The simple solution would be to leave your configuration as it is in the picture you've posted in #15 and switch the connections you've made on your router (i.e. take the cable that is currently plugged into the normal ethernet port and connect it instead to the USB-ethernet adapter and vice versa.

If you really want to keep the physical connections the same, you need to change the ethernet assignments into br-lan (currently, I'd guess, it's eth0) and wan (currently eth1).

The firewall zone picture shows that traffic is allowed to be forwarded from the lan to the wan and that traffic from the wan is rejected (not forwarded anywhere).

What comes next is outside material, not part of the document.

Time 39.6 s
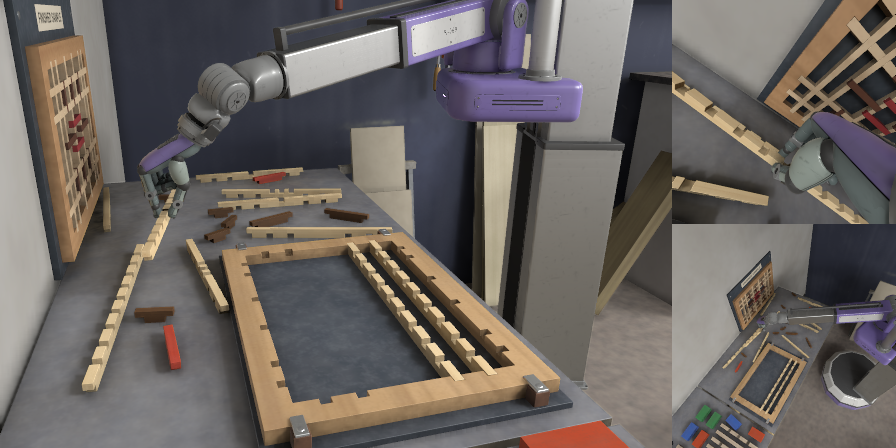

In practical terms, this means a host on the lan can initiate a connection (for example, to these forums). Return connections (responses) are therefore allowed. But the hosts on the wan cannot initiate a connection to hosts on your lan. This is how it should be for security reasons.

For the error you are encountering, you may need to use the command line interface if it won’t apply correctly when using LuCI (due to the auto rollback). But that link describes how to deal with this issue.

Aside from swapping the Ethernet cables, you don’t need any changes from the default configuration of OpenWrt. I don’t know if you have made any other changes (accidentally or intentionally in an effort to set things up), so I will say that your best option is to reset to defaults/start fresh.